2. LAUNCHING A SECOND RE-BIRTH OF PEOPLEHOOD IN NORTH AMERICA. The birth of nation-states in the Americas in the late 18th century and early nineteenth century was a world epochal event that unfolded, molded, and contributed to the rise and demise of British global hegemony, starting with wars of independence in the former colonies of British North America, and Spanish/Portuguese/other European colonies in Latin America & the Caribbean. 


The unresolved contradictions of the original design - slavery & caste inequalities, and the role of religion and property foremost - let to further, now civil, wars and the "rebirth of the nation" in country after country (the U.S. in the early 1860s, Mexico in the 1910s, etc). 

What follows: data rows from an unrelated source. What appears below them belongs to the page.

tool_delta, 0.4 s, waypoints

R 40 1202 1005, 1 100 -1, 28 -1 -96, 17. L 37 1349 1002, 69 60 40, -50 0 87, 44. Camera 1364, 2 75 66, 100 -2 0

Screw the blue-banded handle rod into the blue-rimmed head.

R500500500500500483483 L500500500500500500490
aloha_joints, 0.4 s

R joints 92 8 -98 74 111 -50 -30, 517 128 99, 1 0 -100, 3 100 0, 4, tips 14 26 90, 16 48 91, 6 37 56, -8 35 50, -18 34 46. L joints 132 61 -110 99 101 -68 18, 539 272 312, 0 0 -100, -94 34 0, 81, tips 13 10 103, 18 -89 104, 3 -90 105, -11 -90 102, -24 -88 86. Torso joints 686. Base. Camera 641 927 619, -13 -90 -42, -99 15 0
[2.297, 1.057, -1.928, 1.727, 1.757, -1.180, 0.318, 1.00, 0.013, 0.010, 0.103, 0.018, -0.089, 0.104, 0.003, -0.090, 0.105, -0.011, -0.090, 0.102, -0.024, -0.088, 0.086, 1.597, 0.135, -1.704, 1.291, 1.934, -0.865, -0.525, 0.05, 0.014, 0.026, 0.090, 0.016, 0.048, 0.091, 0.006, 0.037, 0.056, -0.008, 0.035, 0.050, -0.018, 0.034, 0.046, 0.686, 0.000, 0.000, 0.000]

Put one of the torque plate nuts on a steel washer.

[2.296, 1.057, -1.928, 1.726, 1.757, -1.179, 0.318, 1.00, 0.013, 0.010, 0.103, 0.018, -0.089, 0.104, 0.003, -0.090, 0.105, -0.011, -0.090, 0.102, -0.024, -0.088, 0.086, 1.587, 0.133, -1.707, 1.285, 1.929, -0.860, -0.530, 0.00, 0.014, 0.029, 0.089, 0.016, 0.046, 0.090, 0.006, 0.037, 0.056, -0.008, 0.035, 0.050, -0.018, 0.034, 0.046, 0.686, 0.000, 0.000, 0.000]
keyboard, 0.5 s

Furthermore, these "civil wars" propelled the rise of U.S. hegemony - first in North & Central America, and then throughout the Western hemisphere and, after WW I & II, onto the whole "Free World." The design of the nation-state - its definitions of citizenship, who fully belong and who did not, what social, political, and economic rights were the people entitled to - went through a dramatic transformation. 

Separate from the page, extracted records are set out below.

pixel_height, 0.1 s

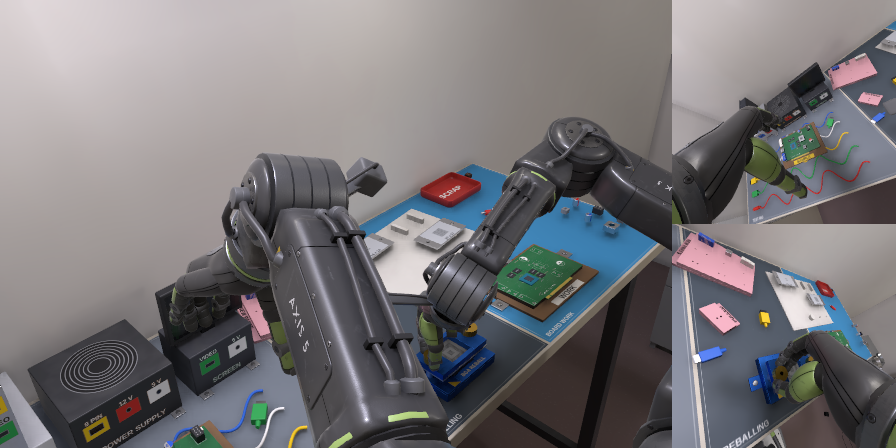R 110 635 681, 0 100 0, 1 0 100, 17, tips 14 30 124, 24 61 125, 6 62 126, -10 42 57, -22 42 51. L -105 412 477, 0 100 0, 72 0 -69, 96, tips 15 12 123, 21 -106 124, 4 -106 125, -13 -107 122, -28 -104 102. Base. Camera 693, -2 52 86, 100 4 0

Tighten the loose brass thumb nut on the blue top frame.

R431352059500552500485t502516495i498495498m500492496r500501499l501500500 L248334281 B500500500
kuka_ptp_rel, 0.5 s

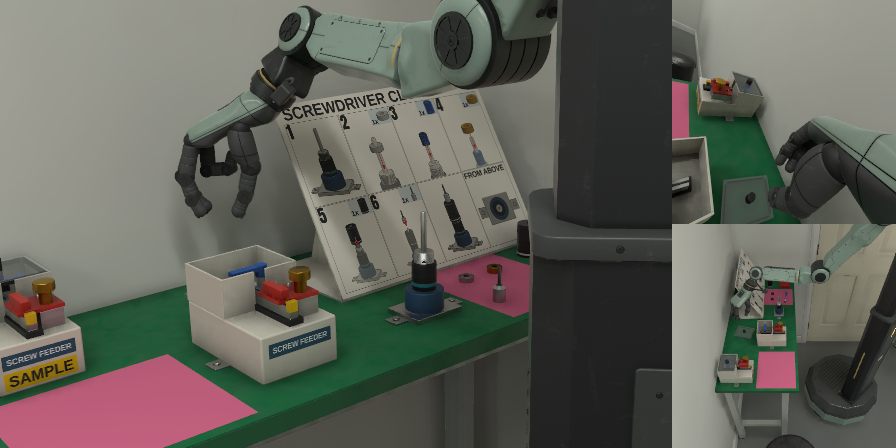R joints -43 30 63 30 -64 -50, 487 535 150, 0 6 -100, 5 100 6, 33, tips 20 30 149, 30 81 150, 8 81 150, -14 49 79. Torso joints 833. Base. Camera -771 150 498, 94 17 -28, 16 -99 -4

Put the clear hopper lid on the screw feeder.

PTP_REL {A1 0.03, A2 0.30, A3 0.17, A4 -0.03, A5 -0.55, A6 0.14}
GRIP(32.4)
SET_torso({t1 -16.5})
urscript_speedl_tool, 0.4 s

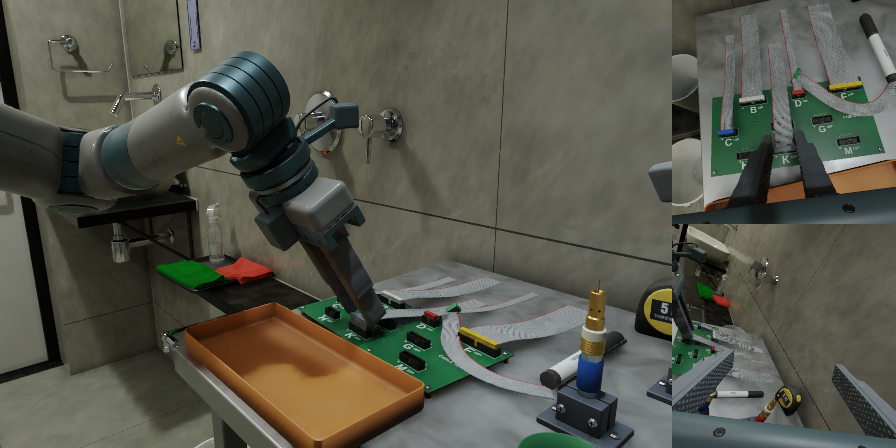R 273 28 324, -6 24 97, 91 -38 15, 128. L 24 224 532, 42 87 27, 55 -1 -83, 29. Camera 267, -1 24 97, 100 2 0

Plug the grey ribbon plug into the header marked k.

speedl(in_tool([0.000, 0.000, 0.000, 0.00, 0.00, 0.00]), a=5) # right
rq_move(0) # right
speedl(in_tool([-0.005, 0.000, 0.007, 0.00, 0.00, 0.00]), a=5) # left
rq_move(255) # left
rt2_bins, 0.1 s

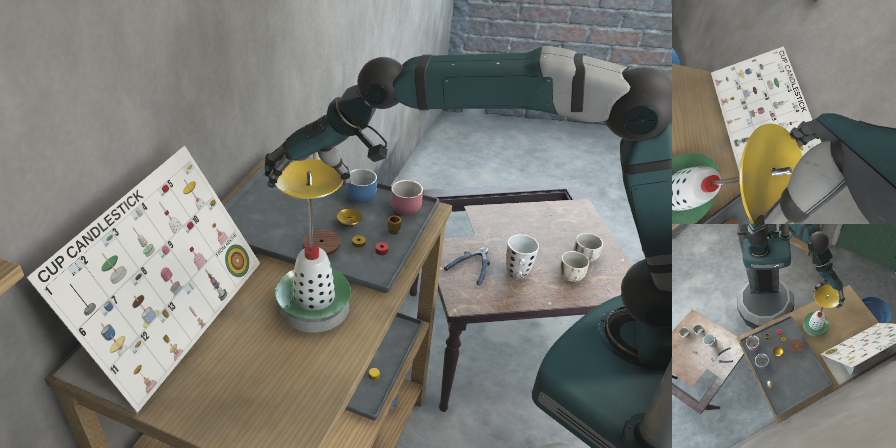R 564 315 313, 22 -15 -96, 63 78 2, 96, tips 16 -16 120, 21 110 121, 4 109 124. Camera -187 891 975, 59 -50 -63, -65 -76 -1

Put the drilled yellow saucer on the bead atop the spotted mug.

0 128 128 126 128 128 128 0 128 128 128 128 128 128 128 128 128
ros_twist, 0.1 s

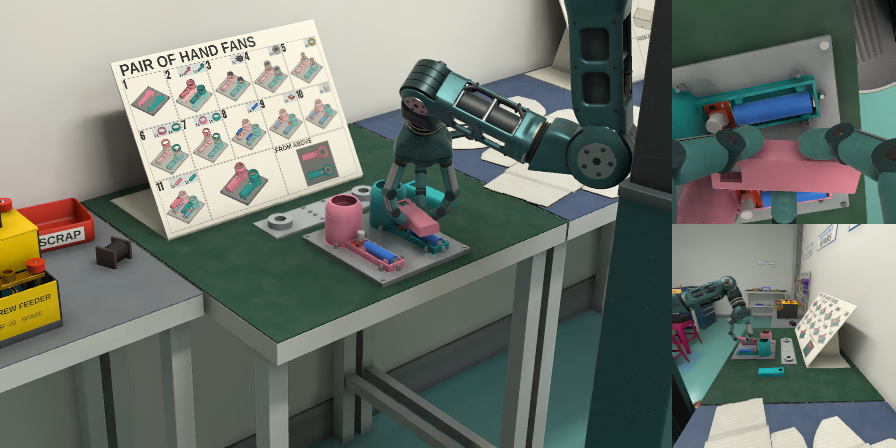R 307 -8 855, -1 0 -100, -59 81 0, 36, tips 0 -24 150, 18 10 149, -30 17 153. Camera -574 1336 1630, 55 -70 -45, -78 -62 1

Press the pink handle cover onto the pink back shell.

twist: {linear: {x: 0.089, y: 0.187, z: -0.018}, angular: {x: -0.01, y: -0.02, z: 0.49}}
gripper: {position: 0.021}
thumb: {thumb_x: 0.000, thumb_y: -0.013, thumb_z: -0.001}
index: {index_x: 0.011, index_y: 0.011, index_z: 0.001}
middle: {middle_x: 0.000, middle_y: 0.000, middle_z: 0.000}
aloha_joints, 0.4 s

By the mid-1960s a clear design seemed to have emerged, in tandem with the culmination of U.S. global hegemony: the construction of the so-called "Multicultural Society" which included not just all ethnic groups and indigenous nations, but women and other gendered/disabled "minorities."

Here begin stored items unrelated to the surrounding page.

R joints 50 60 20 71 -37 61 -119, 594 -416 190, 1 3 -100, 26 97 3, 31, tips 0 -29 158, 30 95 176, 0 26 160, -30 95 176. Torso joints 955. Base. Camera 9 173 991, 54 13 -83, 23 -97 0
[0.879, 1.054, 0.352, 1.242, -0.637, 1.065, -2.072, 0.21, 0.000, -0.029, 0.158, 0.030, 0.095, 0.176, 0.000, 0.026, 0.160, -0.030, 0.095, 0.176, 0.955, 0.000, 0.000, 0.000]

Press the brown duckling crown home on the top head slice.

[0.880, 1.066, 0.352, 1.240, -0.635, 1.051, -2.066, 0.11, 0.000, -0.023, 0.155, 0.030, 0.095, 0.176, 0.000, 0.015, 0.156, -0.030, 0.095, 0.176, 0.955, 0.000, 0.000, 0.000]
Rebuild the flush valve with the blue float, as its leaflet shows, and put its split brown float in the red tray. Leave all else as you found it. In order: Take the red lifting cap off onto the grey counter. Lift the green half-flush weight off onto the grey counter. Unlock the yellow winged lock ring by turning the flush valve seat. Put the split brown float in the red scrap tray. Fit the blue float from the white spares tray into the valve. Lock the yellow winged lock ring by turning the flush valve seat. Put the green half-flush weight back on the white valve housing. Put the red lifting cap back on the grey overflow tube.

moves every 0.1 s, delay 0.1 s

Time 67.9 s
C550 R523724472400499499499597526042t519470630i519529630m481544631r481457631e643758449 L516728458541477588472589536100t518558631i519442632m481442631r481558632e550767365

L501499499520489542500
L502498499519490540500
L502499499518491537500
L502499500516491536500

As U.S. global hegemony began its inevitable decline, first from the geopolitical & economic convulsions of the late 1960s and early 1970s, this "liberal" multicultural society model began to be challenged by the rise of a "conservative" backlash. As all attempts - economic and military - to shore up declining global hegemony failed in successive "liberal"/"conservative" regimes, the central issue of peoplehood polarized into two opposing camps of increasingly bitter social/political contestation: ethnic/gender relations, the so-called "culture wars", and immigration policy. We have all seen the whole social & political life of the U.S. go into a tailspin over these issues, landing us where we are today under Maga Trumpism: a white/male/Christian supremacist revanchist movement that has captured the state and is demolishing the Multicultural Society like a wrecking ball. Concomitant to that is the redirecting foreign policy towards an aggressive reassertion of outright imperialist dominance of the entire Western Hemisphere (we are in the early stages).


Both developments as heading towards violent failures - domestically and internationally.


It behooves the progressive forces that are battling the now-dominant Maga Trumpist fascist/imperialist project, to incorporate bold new ideas of the redesign of peoplehood in the 21st century Americas, the expansion of citizenship and social contract beyond national borders and into transnational, regional regimes of belonging and welfare. A second rebirth of peoplehood is urgently needed for our convulsed North America and for other regions of the world, that finally addresses human migration and ethnic/gender relations in the context of a wholly integrated, but still inconclusive and malfunctioning world economic & geopolitical order.


Until and unless we incorporate the burning issue of peoplehood in North America, the now-convulsing U.S. nation-state will flounder and fail to restore social peace and harmonious regional integration with its neighbor countries. Shared immigration policy for the region - an entirely new migration regime for North America - is a necessary condition to move forward, both domestically and internationally.